Wat zijn verschillen tussen aardgas, steenkool en olie?

Wat zijn verschillen tussen aardgas, steenkool en olie?
Anonim

Antwoord:

Alle kunnen worden beschouwd als "fossiele brandstoffen", maar ze verschillen in tijd en omstandigheden van vorming en chemische samenstelling.

Uitleg:

Steenkool is een vaste stof, olie is een vloeistof en aardgas is een damp (gas). Steenkool en olie vormen uit afzettingen van dierlijke en plantaardige stoffen diep in de grond bij hoge druk gedurende vele jaren. Aardgas wordt ook gevormd tijdens die processen, maar het kan ook relatief snel worden gegenereerd door afbraak van organisch materiaal, zoals in gemeentelijke stortplaatsen en afvalverwerkingsinstallaties.
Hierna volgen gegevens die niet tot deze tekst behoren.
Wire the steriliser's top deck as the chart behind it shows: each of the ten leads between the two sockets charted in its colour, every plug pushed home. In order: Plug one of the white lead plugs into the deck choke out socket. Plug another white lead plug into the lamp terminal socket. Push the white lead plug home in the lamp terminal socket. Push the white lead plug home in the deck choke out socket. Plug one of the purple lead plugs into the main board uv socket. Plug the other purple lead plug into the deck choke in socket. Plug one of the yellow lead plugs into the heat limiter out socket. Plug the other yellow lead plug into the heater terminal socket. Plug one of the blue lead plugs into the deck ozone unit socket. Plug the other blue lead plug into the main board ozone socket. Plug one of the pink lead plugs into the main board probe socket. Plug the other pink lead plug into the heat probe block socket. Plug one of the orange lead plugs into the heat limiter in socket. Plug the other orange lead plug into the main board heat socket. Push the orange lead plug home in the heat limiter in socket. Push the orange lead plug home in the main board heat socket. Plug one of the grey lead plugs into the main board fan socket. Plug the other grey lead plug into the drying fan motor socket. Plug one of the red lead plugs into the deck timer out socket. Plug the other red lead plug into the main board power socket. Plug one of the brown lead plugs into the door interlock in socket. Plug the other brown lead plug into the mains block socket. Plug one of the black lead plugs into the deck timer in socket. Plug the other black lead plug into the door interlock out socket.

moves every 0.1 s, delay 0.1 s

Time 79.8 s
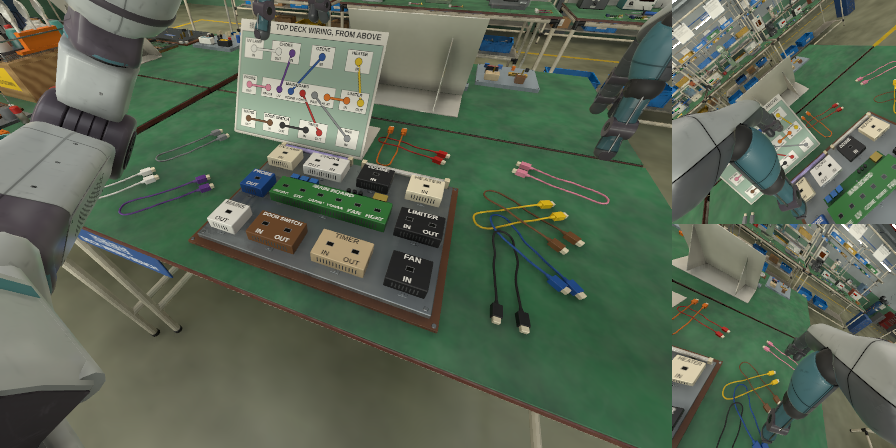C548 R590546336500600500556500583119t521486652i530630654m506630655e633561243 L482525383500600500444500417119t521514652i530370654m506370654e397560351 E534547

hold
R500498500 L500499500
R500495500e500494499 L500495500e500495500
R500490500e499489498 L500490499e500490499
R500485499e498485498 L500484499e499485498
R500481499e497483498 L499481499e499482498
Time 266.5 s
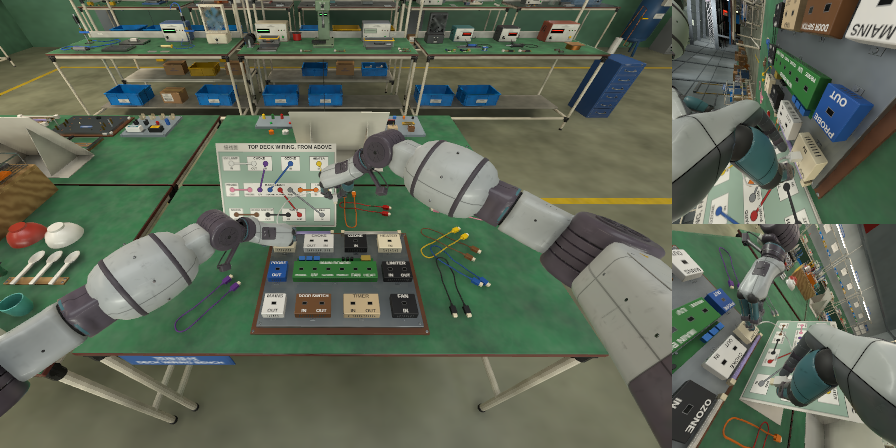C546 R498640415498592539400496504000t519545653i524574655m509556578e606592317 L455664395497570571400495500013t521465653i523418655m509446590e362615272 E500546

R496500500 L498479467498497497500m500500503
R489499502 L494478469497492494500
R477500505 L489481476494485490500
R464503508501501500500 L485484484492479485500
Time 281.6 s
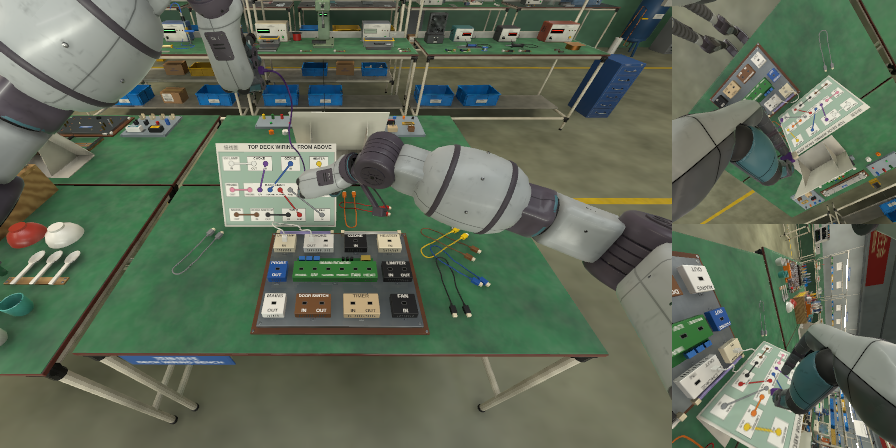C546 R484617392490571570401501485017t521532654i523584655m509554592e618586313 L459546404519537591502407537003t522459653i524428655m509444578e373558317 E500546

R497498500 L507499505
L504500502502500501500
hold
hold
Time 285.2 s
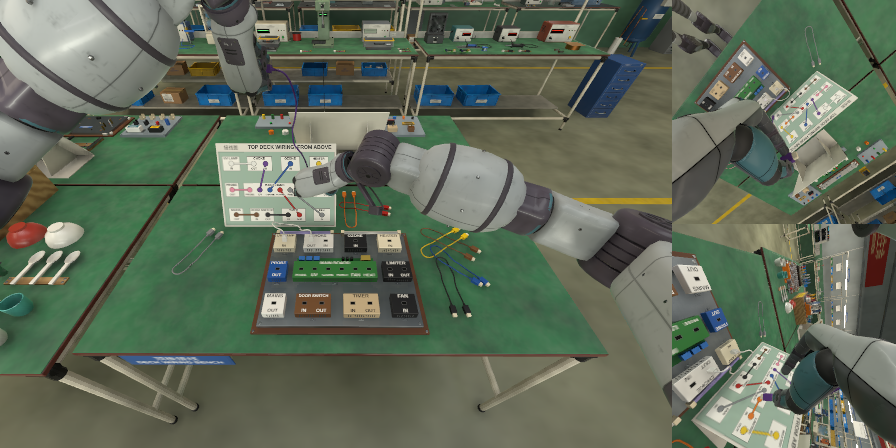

Steenkool wordt voornamelijk gewonnen door mijnbouw, terwijl olie en aardgas worden gewonnen uit putten die vanuit platforms op het land of op zee in de aarde worden geboord.

Steenkool is een complex mengsel van veel verschillende langketenige koolwaterstoffen. Olie is ook een mengsel, maar van wat kortere koolwaterstofmoleculen dan kan worden gescheiden in producten zoals benzine, nafta's, kerosine en dieselbrandstoffen. Aardgas is hoofdzakelijk methaan met verschillende percentages ethaan en andere sporen van lichte koolwaterstofgassen.

In de leidende theorie verzamelt dood organisch materiaal zich op de bodem van oceanen, rivierbeddingen of moerassen, vermengend met modder en zand. In de loop van de tijd zetten meer sedimentapiles bovenop en de resulterende warmte en druk transformeren de organische laag in een donkere en wasachtige substantie die bekend staat als kerogeen. Alleen gelaten breken de kerogenmoleculen uiteindelijk uit elkaar en breken op in kortere en lichtere moleculen die bijna uitsluitend bestaan uit koolstof- en waterstofatomen. Afhankelijk van hoe vloeibaar of gasvormig dit mengsel is, zal het veranderen in aardolie of aardgas.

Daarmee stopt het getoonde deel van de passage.